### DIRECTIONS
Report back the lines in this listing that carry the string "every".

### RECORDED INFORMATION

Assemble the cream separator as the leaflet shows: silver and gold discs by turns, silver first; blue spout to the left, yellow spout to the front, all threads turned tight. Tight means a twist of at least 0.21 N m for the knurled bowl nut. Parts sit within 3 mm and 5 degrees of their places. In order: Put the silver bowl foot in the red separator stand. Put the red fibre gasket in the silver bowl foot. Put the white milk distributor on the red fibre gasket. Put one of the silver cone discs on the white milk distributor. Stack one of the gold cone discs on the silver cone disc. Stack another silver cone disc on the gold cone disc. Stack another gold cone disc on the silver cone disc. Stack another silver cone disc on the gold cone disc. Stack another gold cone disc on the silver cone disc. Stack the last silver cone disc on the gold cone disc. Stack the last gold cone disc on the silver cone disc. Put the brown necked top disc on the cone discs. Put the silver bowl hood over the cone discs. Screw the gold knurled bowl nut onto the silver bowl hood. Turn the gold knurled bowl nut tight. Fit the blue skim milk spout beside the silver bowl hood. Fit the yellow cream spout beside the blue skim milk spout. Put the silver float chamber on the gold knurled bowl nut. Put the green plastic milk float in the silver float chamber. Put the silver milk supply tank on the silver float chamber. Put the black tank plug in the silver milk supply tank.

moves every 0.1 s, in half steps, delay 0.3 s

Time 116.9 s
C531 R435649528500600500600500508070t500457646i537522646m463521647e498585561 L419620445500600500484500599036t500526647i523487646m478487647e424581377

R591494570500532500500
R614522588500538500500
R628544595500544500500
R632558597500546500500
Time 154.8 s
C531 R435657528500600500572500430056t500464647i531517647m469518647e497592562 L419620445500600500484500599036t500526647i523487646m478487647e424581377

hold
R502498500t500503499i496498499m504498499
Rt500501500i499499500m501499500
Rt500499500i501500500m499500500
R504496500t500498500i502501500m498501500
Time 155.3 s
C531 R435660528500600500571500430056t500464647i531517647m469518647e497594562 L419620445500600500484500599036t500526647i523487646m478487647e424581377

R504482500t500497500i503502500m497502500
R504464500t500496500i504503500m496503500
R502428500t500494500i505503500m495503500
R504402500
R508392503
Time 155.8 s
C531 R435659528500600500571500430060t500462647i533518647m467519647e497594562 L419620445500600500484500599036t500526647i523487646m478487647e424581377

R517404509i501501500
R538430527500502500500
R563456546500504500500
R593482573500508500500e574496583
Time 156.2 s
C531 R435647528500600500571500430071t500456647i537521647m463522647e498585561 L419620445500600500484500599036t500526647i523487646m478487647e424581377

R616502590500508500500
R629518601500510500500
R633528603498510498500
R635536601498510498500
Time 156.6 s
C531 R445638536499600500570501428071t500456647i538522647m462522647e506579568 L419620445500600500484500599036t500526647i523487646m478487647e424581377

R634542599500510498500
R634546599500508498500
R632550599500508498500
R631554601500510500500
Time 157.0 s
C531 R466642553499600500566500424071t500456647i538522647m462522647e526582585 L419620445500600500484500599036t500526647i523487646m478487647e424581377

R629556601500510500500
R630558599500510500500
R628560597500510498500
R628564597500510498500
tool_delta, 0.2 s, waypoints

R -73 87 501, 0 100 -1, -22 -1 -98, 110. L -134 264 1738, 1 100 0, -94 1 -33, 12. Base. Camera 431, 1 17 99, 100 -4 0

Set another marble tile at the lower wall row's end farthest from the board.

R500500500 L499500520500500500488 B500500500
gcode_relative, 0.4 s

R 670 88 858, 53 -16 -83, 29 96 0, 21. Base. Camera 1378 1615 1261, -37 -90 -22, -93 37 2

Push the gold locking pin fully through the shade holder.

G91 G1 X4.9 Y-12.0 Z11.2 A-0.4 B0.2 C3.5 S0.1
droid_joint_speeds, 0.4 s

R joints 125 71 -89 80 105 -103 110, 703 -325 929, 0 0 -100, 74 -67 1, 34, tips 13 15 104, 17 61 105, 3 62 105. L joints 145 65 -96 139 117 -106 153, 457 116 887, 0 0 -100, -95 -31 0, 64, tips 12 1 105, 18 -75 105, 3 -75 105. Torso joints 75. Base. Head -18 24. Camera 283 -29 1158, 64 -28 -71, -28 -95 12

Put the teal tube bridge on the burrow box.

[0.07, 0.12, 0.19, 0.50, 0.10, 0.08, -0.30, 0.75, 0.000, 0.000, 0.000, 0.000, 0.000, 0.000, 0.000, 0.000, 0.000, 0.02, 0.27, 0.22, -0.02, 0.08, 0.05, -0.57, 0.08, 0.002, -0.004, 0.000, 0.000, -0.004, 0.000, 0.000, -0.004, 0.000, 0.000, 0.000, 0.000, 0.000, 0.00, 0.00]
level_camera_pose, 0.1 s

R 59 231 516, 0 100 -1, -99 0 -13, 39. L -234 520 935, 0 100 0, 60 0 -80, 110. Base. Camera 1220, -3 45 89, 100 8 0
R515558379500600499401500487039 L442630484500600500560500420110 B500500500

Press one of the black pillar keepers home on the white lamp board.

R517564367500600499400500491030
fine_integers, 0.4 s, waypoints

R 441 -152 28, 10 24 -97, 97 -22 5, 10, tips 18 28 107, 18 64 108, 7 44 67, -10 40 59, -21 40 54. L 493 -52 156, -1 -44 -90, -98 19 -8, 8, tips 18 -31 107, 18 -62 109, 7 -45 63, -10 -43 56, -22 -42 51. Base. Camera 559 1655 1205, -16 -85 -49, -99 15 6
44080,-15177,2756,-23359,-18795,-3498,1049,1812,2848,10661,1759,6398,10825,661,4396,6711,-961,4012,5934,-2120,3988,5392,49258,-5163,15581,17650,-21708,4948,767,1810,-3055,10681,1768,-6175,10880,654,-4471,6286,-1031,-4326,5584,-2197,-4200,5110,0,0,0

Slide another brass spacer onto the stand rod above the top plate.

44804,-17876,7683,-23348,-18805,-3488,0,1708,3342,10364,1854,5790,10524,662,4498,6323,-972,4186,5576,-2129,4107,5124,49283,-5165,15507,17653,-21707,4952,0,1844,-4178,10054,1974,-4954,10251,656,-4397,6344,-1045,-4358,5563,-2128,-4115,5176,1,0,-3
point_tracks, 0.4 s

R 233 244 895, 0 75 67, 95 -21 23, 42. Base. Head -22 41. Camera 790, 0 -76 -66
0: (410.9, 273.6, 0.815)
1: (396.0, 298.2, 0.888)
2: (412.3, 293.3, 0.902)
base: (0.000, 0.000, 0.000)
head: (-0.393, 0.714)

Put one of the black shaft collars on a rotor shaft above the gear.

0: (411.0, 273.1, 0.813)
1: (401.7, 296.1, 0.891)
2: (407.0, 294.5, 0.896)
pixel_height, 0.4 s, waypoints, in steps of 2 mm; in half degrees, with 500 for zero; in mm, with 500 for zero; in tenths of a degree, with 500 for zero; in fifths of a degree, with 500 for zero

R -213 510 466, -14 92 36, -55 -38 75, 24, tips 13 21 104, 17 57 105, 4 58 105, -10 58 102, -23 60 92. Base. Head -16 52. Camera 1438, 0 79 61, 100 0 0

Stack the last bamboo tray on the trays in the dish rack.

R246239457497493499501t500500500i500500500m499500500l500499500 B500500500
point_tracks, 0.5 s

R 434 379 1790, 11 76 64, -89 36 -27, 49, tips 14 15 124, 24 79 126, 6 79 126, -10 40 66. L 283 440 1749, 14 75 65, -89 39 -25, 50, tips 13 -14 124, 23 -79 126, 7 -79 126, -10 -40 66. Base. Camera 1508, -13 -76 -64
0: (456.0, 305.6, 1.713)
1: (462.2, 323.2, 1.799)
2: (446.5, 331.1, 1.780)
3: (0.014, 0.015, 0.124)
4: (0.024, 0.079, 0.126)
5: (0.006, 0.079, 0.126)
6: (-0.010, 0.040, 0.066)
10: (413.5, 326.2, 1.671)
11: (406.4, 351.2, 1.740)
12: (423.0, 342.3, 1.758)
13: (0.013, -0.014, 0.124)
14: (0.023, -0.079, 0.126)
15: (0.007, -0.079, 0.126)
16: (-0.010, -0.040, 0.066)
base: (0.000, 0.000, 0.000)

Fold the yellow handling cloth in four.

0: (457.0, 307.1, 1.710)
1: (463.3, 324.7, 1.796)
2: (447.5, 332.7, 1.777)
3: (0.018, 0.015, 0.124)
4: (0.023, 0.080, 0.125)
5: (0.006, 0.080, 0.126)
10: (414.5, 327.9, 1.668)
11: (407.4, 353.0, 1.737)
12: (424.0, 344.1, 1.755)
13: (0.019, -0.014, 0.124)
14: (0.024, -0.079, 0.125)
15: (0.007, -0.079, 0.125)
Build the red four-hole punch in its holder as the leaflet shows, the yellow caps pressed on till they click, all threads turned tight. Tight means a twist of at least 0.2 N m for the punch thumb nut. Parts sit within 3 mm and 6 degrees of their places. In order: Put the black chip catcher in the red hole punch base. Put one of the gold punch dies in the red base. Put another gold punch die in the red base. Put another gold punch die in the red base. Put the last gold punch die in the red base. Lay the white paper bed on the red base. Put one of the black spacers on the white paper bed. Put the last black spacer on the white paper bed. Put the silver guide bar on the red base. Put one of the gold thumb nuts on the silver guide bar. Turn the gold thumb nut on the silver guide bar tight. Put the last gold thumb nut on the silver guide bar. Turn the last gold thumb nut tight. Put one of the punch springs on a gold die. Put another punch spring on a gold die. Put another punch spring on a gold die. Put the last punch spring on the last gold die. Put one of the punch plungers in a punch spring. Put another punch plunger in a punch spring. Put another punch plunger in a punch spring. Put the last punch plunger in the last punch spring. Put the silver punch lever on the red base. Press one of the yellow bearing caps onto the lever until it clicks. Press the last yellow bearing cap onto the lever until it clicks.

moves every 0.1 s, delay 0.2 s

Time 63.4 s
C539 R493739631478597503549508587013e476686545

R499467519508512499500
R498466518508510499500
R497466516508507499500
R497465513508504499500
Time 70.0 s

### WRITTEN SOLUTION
moves every 0.1 s, in half steps, delay 0.3 s
moves every 0.1 s, delay 0.2 s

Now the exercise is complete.